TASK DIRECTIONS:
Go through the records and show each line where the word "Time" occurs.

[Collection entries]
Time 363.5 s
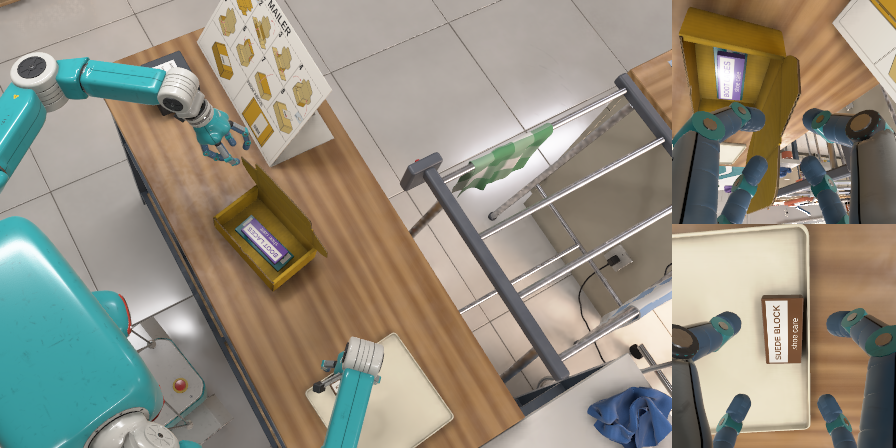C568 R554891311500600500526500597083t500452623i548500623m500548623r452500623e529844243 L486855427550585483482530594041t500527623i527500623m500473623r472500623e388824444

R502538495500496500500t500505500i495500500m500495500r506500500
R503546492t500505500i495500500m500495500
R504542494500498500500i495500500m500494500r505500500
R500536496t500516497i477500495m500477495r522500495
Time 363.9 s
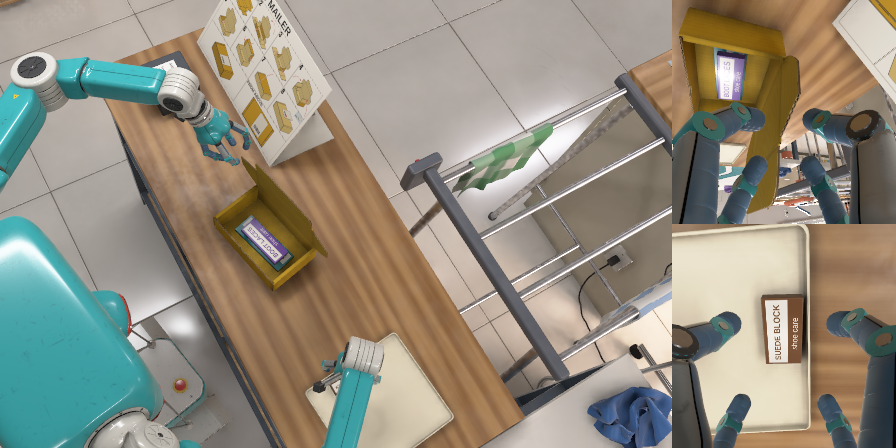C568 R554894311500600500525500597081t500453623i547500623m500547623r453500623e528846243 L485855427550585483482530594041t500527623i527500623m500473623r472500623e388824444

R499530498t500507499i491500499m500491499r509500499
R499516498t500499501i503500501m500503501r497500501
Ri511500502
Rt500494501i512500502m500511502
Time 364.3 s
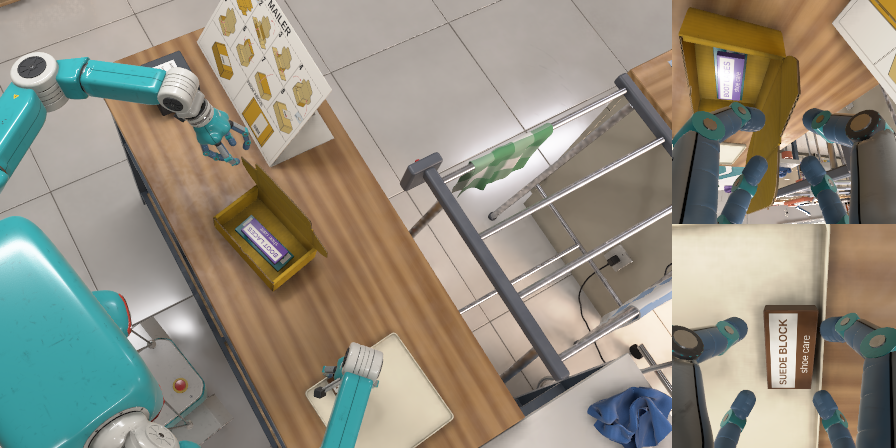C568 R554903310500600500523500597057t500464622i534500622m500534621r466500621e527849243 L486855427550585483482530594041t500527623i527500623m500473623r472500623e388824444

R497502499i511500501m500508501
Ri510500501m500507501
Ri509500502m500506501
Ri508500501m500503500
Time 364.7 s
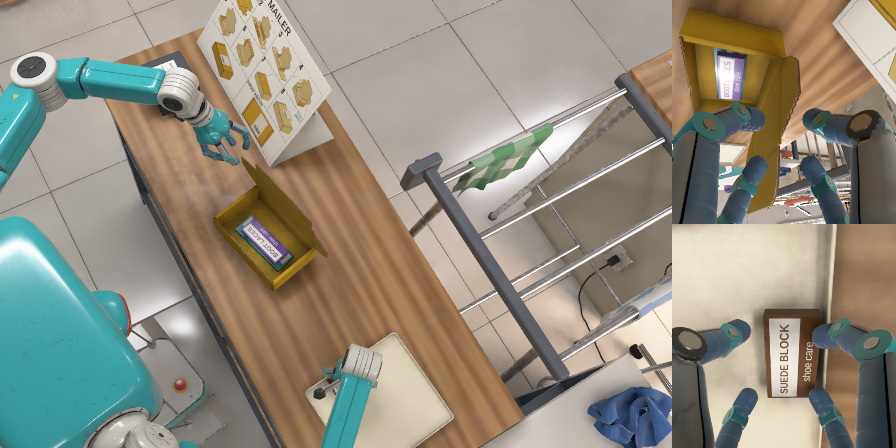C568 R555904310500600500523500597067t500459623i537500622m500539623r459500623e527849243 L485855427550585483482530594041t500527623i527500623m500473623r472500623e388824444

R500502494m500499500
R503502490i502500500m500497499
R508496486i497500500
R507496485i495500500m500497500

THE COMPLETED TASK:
Time 363.5 s
Time 363.9 s
Time 364.3 s
Time 364.7 s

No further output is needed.